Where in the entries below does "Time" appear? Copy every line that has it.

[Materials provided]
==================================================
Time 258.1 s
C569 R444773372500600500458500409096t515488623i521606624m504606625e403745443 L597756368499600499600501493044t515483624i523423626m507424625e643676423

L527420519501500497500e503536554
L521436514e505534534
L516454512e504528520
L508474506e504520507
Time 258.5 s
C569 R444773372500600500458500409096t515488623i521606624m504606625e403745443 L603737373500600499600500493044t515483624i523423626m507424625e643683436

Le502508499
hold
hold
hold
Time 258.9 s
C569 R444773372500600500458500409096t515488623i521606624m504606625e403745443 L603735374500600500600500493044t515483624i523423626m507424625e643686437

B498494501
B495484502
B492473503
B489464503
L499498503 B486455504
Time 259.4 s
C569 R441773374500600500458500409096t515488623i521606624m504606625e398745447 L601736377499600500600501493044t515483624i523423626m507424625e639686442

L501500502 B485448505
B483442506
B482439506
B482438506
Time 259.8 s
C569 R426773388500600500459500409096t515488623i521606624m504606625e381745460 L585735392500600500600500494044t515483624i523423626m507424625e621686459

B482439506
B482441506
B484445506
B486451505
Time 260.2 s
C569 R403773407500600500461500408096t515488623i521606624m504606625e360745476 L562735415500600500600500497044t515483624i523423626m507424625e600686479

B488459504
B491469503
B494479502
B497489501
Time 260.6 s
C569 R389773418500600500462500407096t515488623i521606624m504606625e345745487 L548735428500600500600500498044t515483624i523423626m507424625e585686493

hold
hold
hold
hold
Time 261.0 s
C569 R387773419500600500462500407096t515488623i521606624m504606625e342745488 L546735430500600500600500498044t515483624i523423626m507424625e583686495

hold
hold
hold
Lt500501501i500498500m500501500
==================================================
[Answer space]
Time 258.1 s
Time 258.5 s
Time 258.9 s
Time 259.4 s
Time 259.8 s
Time 260.2 s
Time 260.6 s
Time 261.0 s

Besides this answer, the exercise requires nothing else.